During the years ended December 31, 2022 and 2021, the Company granted a total of 3,065,000 and 4,535,117 stock options, respectively, and 9,069,500 and 5,497,700 RSUs, respectively, to employees under the Plans. The RSUs typically vest annually over a three- or four-year period and the stock options typically vest quarterly over a four-year period. Also during 2022 and 2021, the Company granted a total of 1,919,500 and 2,008,800 RSUs, respectively, to employees under the Plans that vest upon the achievement of specified performance conditions.
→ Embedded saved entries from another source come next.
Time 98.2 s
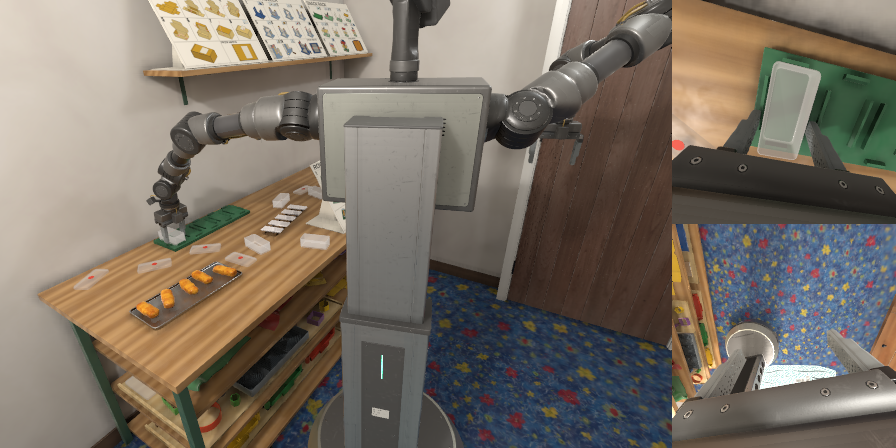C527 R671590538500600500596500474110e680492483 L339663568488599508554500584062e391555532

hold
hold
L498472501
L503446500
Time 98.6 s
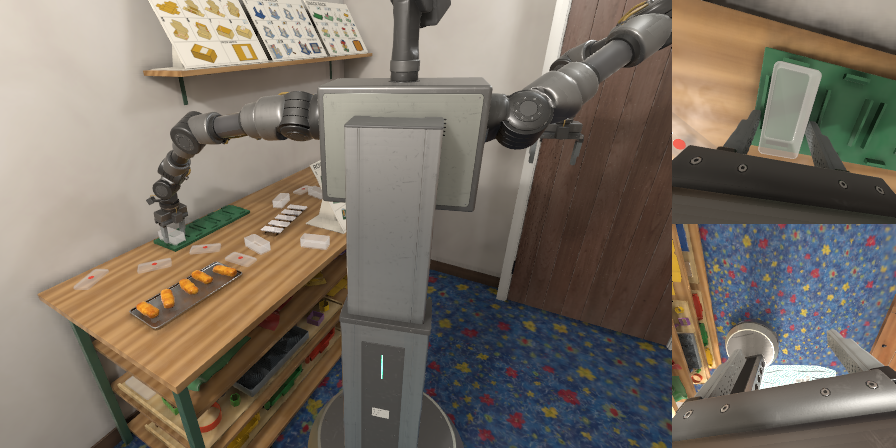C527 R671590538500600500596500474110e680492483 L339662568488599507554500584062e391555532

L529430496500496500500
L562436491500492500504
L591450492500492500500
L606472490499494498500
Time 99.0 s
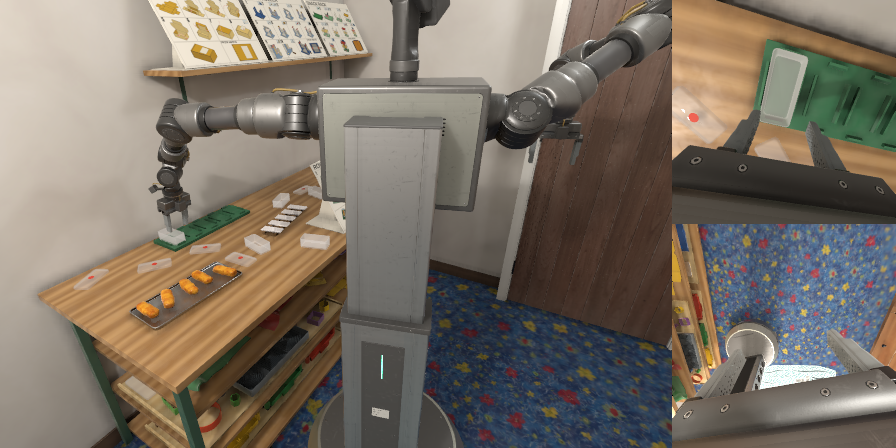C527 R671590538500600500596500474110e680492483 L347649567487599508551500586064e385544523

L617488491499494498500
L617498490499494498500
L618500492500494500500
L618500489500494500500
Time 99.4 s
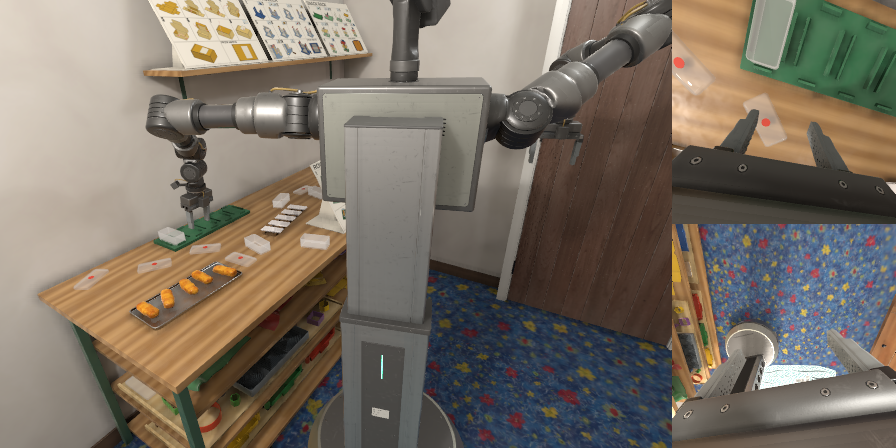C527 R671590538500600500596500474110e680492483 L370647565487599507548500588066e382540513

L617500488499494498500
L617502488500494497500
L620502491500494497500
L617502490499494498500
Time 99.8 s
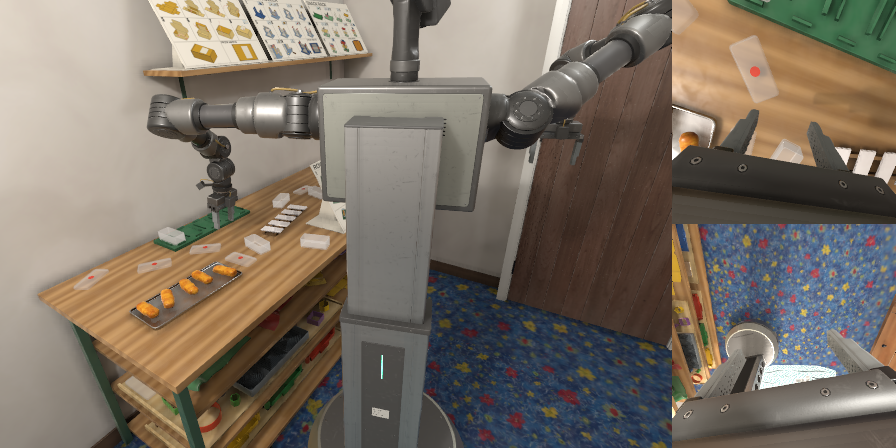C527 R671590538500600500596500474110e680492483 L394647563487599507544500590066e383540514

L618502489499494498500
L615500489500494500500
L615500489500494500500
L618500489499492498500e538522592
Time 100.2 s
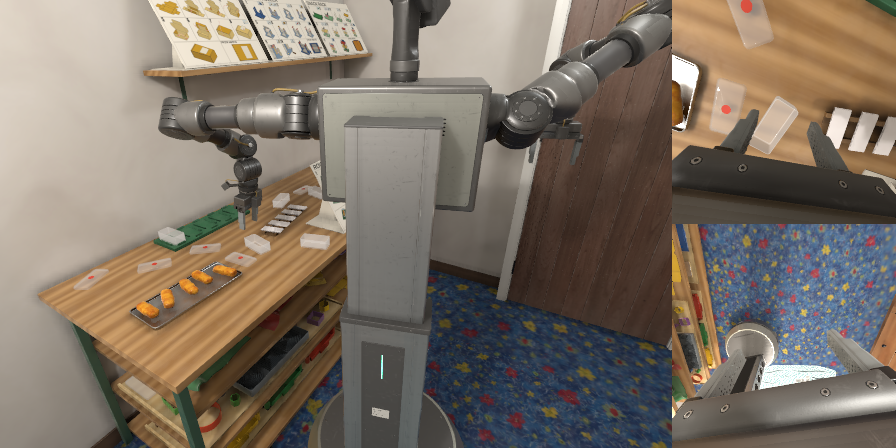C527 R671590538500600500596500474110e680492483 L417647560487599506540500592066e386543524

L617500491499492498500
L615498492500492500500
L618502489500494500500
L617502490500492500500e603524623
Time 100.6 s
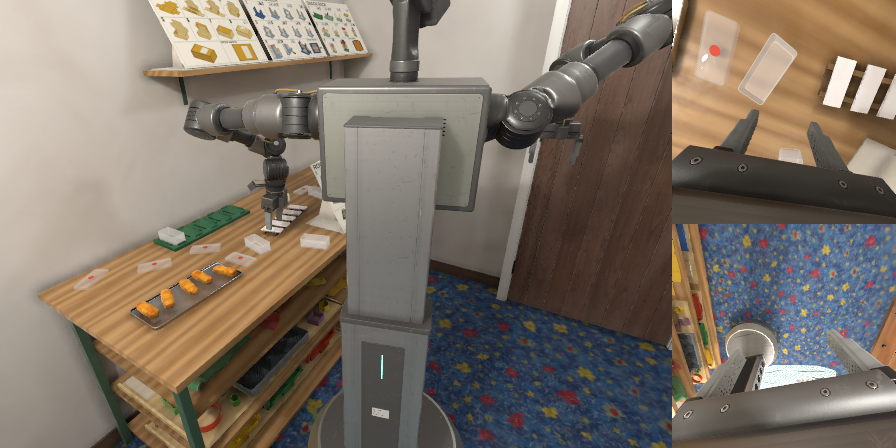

In addition, during the years ended December 31, 2022 and 2021, the Company granted a total of 1,973,124 and 278,271 stock options, respectively, and 1,597,955 and 218,000 RSUs, respectively, to members of the Company’s Board of Directors under the Plans. The RSUs vest in equal installments over a three-year period upon the earlier of the anniversary of the grant date or the Company’s annual general meeting of shareholders in such anniversary year. The stock options vest in full upon the earlier of the one-year anniversary of the grant date or the Company’s annual general meeting of shareholders in such anniversary year. Upon termination of service to the Company or upon a change of control, each director shall be entitled to a payment equal to the fair market value of one share of Amarin common stock per award vested or granted, respectively, which is required to be made in shares.